Hello,
I am runnintg vSphere 5.1 on 5 Dell Poweredge R715s with a NetApp 2040 over NFS. Our cluster services both VMware View (5.0.1) and virtual servers. All Servers have identical hardware and were purchased at the same time. Ever since upgrading to 5.0 and installing VMware View, we have experienced ESX hosts just randomly restarting.This is happening to all 5 servers in the cluster. The reboots can happen anywhere from a week or a couple of months.
There are no errors in the logs at all. VMware reports the host just becomes unresponsive then the host goes down, restarts, and then continues like nothing ever happened. I have worked with both VMware and Dell server support over the last few months to resolve the issue.
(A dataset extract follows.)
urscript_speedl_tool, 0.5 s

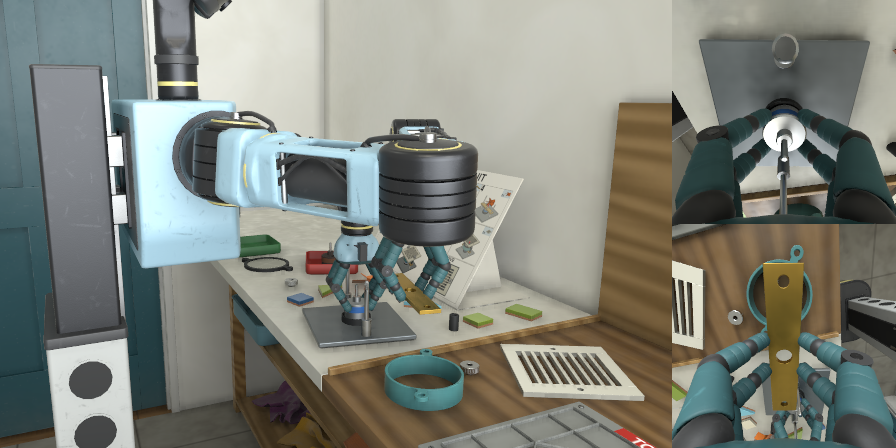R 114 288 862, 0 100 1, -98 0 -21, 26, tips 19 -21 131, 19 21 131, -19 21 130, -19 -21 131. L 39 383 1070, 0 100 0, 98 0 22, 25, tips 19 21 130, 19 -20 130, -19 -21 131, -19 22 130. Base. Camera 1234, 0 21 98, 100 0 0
I have had VMware (up to level 3 support) go over the logs and have found nothing (all from Syslog, VMware support bundles, and DRAC logs). They just suggest going back to Dell assuming its a hardware component issue. The logs literally show nothing no errors or anything.
I have had Dell reviewed my BIOS settings on each server. We have confirmed C states are disabled, virtualization support is enabled, and power settings are set to maximum performance. All VMware patches and Dell firmware is up to date or on stable versions. All Dell hardware checks out from the system services console. Dell has shipped me new PSUs for all the servers and that hasn't solved the problem. I am at the stage where I am going to make Dell change out the remaining parts such as system board, RAM, and CPU or give me new servers.
However I am just at a loss as to what could be causing this problem and everyone else who should have an idea doesn't seem to know either. I can't be the only person who has experienced this type of behavior with Dell servers. Can anyone tell me what I might be missing?